Turns out the man had been blackmailing people with CCTV footage from various crime sites for years. Then I see the name I’ve been dreading: Rupi Naik. She’s listed as one of the victims. The recording of him blackmailing her is public. It has millions of hits. How the hell have I missed all this?

Because I’ve avoided everyone and everything I left behind.

Everyone at home knows what Rupi had to do. Every unsavory name our neighbors ever called us rings in my ears.

My finger hovers over the social media app I’ve curated to avoid everyone from our old life in Mumbai.

I navigate to the group where all the gossips from the neighborhood gather online to spill scalding tea.

Entering the cop’s name into the search on the group page yields a post from a year ago when the man died.

There are a hundred and seventy comments.

Rupi is the topic of almost every comment.

My skin feels hot with rage when I exit the app.

These people . . . They were the people Rupi stood up to. A single warrior against a crowd intent on stoning her to death with their shame stones. With me hiding behind her.

Dr. Rai walks into the break room and stops when she sees me. “We’re short staffed, and you’re on your phone here,” she says.

I’m literally on my lunch break at 4 p.m. I turn to face her. “Did you get a chance to sign my papers yet, Dr. Rai?” I ask instead of acknowledging her comment.

She looks bored. “I told you I’m having our lawyers look at it.”
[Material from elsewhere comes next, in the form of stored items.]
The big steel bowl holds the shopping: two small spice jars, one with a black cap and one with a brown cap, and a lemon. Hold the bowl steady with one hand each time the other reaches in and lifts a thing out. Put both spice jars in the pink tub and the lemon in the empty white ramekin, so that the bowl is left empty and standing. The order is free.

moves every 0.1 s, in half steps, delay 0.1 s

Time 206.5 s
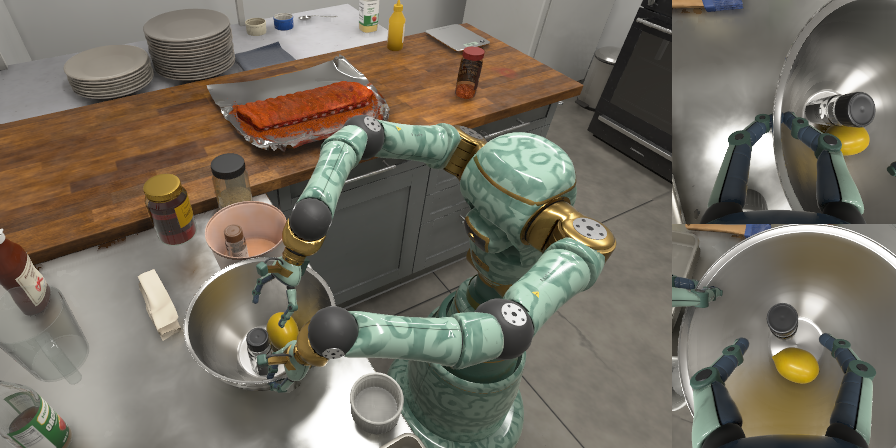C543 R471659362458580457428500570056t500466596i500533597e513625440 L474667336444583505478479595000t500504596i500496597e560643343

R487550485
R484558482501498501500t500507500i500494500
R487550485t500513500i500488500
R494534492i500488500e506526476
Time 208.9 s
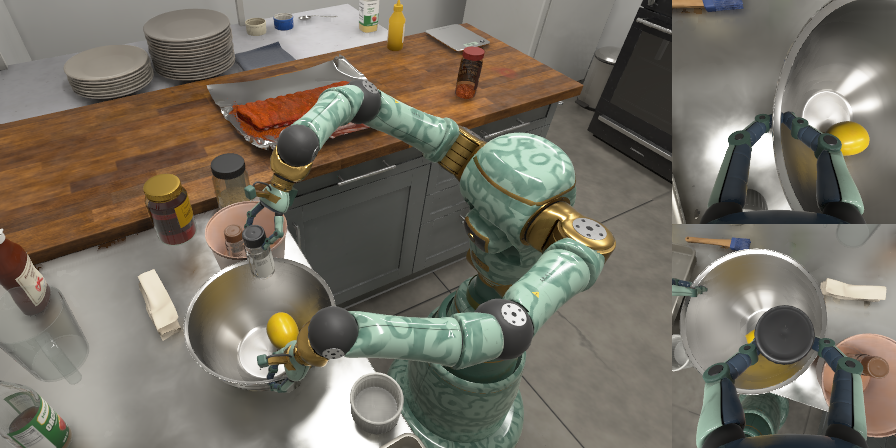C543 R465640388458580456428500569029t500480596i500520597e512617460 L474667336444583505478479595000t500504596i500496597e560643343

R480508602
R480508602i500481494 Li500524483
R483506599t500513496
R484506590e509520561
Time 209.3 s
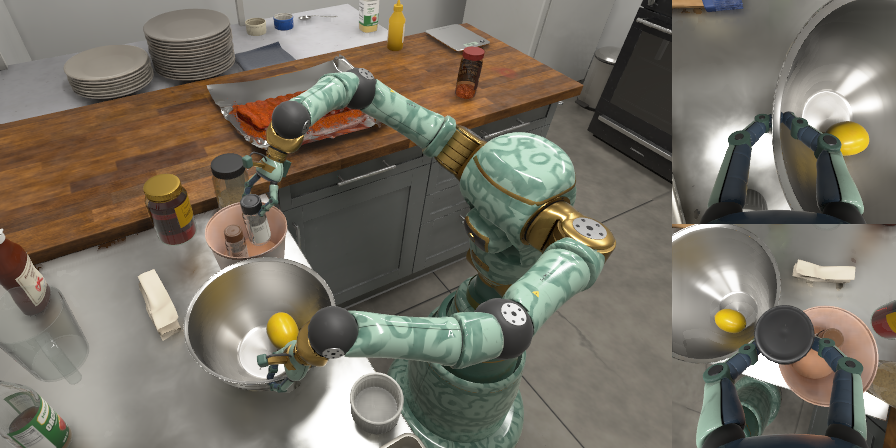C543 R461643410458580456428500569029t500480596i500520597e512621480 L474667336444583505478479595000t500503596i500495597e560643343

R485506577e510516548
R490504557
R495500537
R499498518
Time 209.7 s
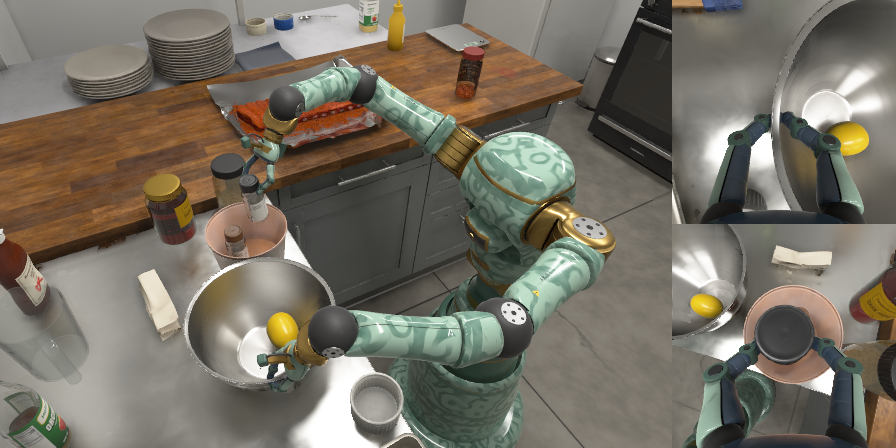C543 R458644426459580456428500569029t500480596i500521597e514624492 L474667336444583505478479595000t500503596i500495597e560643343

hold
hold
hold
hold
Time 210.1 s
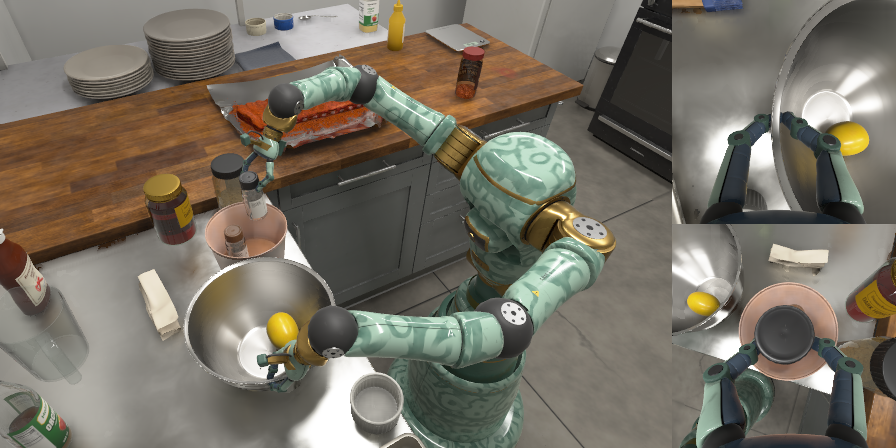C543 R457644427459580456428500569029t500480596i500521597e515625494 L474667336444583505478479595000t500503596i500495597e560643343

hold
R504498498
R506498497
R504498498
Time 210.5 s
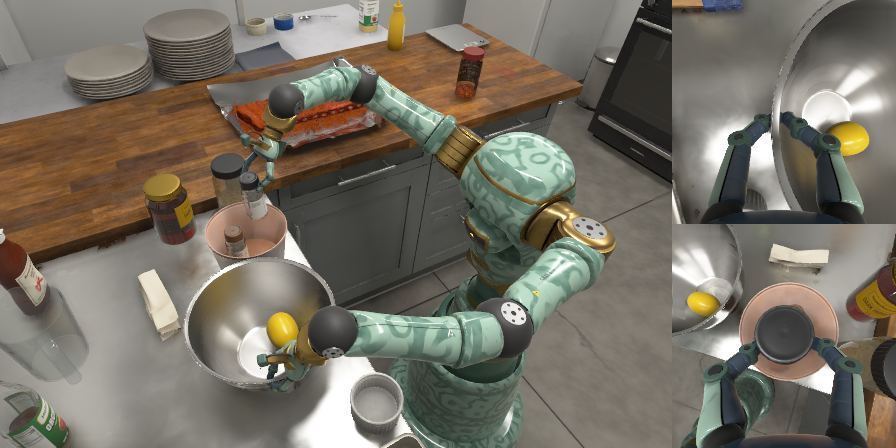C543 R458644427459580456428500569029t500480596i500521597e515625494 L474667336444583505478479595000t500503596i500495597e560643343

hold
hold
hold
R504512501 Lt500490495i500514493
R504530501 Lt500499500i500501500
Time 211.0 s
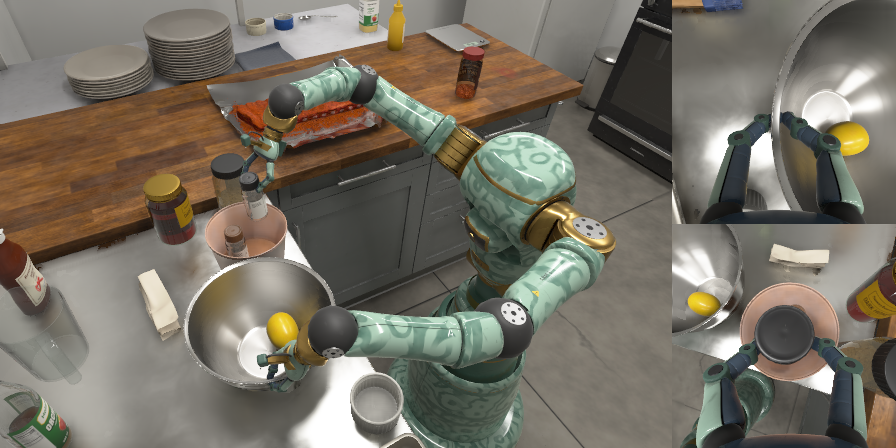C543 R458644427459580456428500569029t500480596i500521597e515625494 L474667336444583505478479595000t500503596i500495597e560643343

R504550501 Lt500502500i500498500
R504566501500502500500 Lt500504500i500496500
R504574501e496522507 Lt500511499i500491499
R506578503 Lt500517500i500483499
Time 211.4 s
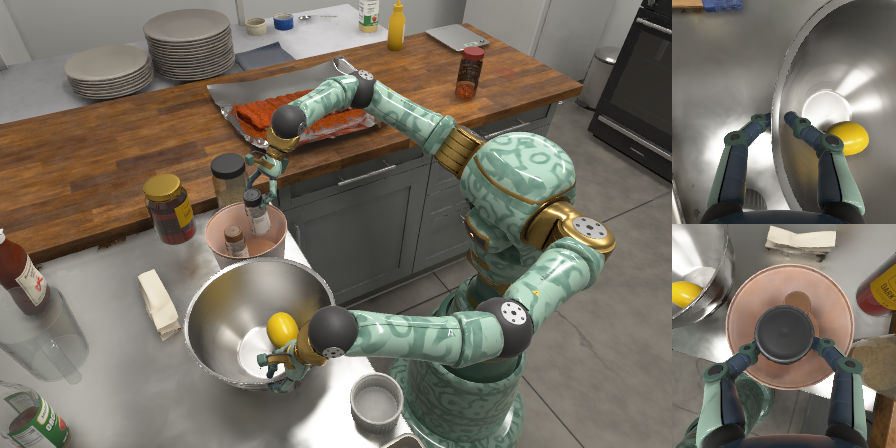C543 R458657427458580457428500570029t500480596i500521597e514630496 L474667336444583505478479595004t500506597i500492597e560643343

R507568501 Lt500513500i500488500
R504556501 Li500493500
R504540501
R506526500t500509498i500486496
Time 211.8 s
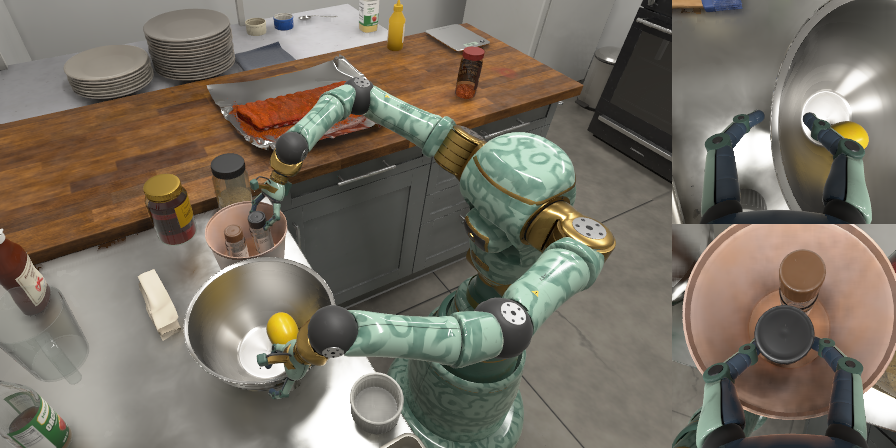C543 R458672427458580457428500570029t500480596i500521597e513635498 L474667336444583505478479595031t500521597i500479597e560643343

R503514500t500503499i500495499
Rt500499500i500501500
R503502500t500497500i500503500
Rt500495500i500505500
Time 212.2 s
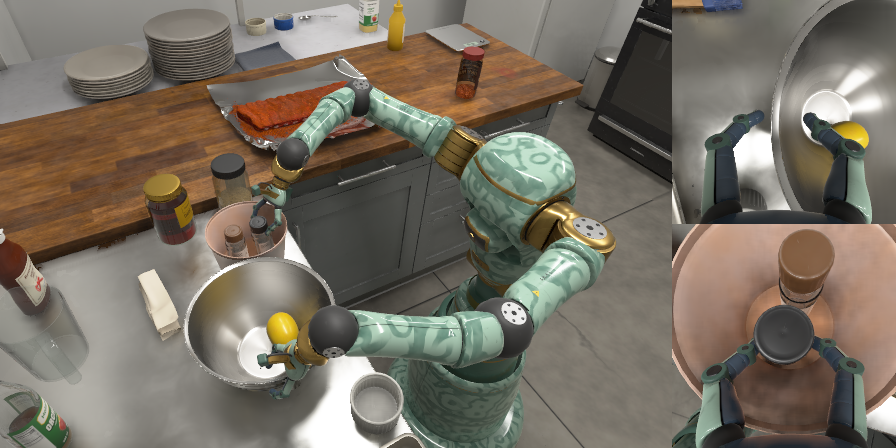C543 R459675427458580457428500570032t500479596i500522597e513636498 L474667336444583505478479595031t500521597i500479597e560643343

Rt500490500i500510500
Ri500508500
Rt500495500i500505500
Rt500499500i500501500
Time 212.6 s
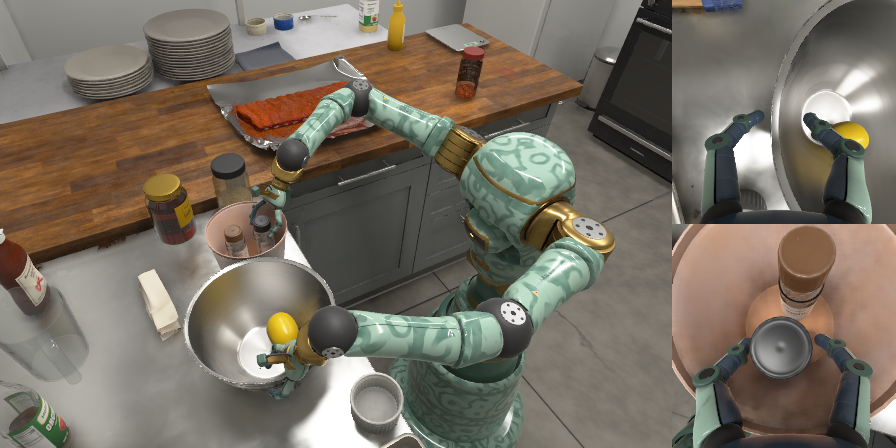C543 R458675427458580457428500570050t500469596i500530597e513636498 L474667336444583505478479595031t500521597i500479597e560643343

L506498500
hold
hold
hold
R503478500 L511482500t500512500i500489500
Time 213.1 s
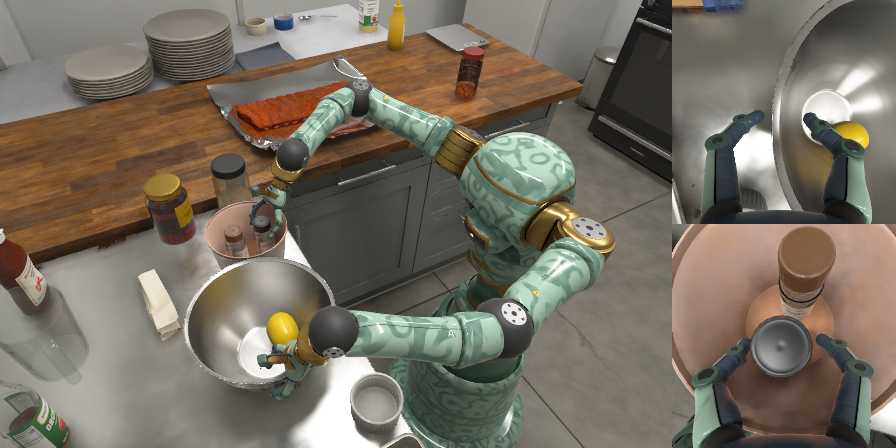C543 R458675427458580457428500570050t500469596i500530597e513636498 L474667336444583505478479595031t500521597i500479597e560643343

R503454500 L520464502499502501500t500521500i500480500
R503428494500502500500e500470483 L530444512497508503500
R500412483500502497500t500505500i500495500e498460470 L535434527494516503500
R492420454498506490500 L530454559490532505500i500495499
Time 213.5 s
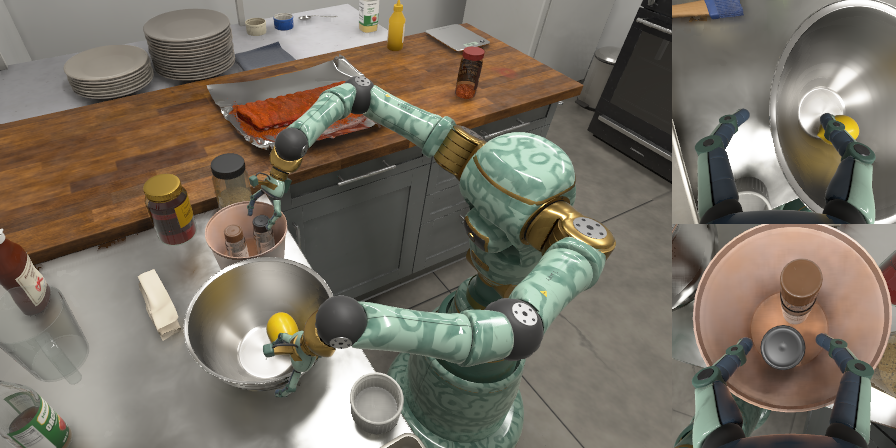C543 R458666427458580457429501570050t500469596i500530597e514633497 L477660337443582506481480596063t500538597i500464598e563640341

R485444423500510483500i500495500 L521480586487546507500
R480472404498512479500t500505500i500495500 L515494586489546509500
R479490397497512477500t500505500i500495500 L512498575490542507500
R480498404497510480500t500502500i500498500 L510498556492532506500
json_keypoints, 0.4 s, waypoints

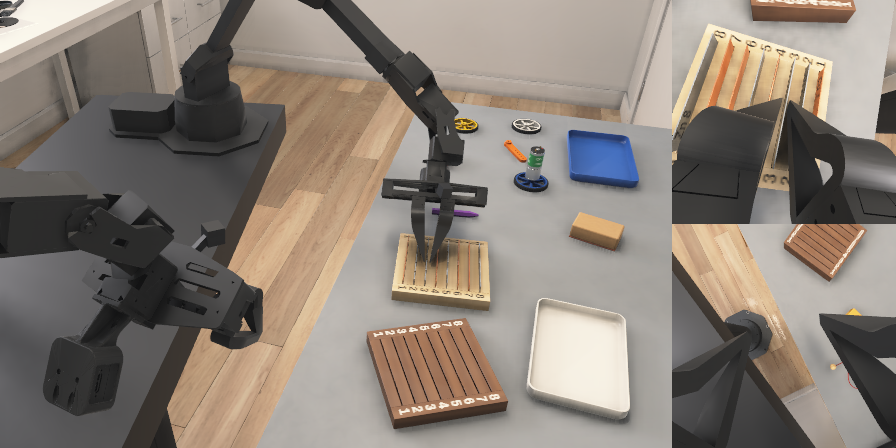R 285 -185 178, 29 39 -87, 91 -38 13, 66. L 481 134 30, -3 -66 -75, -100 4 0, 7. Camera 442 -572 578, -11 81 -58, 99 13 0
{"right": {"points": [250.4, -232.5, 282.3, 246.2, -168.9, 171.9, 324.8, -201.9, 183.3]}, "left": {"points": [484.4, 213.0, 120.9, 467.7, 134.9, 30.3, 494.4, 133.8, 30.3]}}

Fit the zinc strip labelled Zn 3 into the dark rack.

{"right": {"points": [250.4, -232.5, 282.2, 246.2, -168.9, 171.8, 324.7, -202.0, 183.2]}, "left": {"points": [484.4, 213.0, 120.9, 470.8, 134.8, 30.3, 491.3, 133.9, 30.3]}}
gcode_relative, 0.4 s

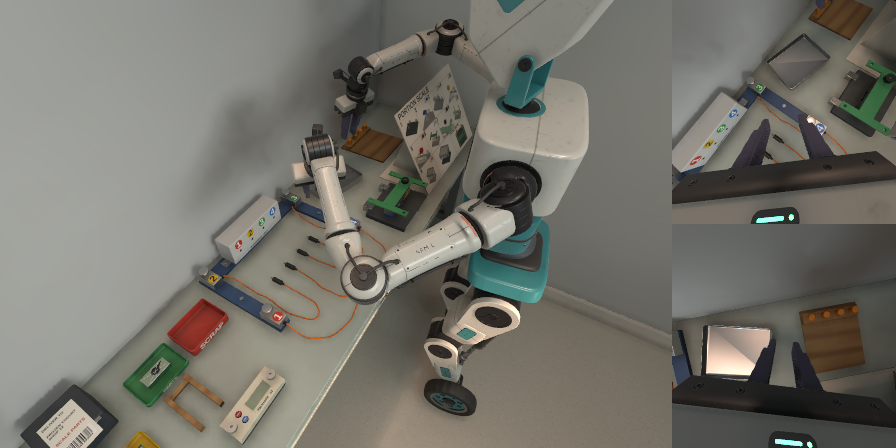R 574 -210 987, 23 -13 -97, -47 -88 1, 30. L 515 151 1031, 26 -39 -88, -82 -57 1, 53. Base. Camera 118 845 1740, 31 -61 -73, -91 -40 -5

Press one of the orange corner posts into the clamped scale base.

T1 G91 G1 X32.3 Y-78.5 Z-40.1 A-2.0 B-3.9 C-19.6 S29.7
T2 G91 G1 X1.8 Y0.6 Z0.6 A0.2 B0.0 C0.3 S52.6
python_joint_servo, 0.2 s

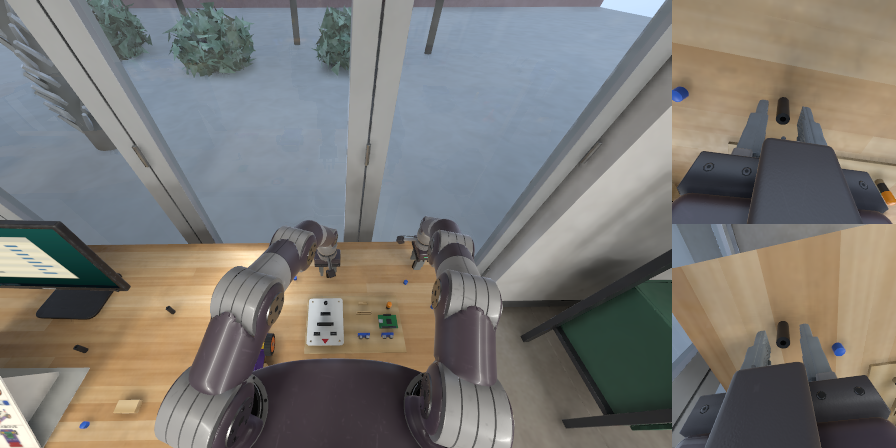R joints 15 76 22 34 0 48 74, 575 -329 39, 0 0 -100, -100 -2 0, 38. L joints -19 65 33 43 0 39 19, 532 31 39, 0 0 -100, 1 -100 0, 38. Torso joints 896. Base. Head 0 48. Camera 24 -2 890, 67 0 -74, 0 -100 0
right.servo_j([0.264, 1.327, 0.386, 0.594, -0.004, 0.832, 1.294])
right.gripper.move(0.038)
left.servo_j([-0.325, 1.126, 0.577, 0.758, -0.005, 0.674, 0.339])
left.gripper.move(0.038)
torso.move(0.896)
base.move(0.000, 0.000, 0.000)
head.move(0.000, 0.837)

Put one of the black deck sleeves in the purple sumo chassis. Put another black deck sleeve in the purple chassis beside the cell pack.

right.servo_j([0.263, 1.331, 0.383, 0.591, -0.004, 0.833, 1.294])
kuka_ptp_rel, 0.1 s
“That’s not what Dr. Johnson said.”

She’s taken aback at being contradicted. “Well, obviously John would say that.”

Now she’s bad-mouthing Dr. Johnson? Something inside me snaps. “Brianna works for the senior center after hours. Marquis works at the hospice. All the other nurses in the practice have other jobs. There’s no conflict of interest, and it’s perfectly legal for me to work outside of the clinic.”

She folds her arms across her chest. “They don’t let it impact their work.”

“I don’t, either, and you know it. The only difference between them and me is that they don’t need a green card and you can’t lord that over them.”

She gasps. It’s the most satisfying thing I’ve experienced in a very long time.

“If you’re going to fire me, fire me, so I can apply elsewhere. Recruiters have been reaching out to me for years. I don’t want to take their calls, but I will if I have to. I need those papers signed today. And I’m not quitting babysitting for the triplets. Let me know what you decide.”

Her mouth is still hanging open when I leave the break room and make my way to Dr. Johnson’s office. It’s empty. He’s probably with a patient, so I wait. In about five minutes he comes back, Dr. Rai a step behind him.

“Simi,” he says, “everything all right?”

“No, Dr. Johnson. But it will be. Can I change my mind about babysitting? I don’t want to quit.”

“Of course.” He practically bounces on his heels. “I knew you’d see sense. That’s great news!”

“Thanks. Also, can you please make sure my paperwork is signed? Saj Rawal is my new lawyer. If you have questions about the paperwork, please let him know.”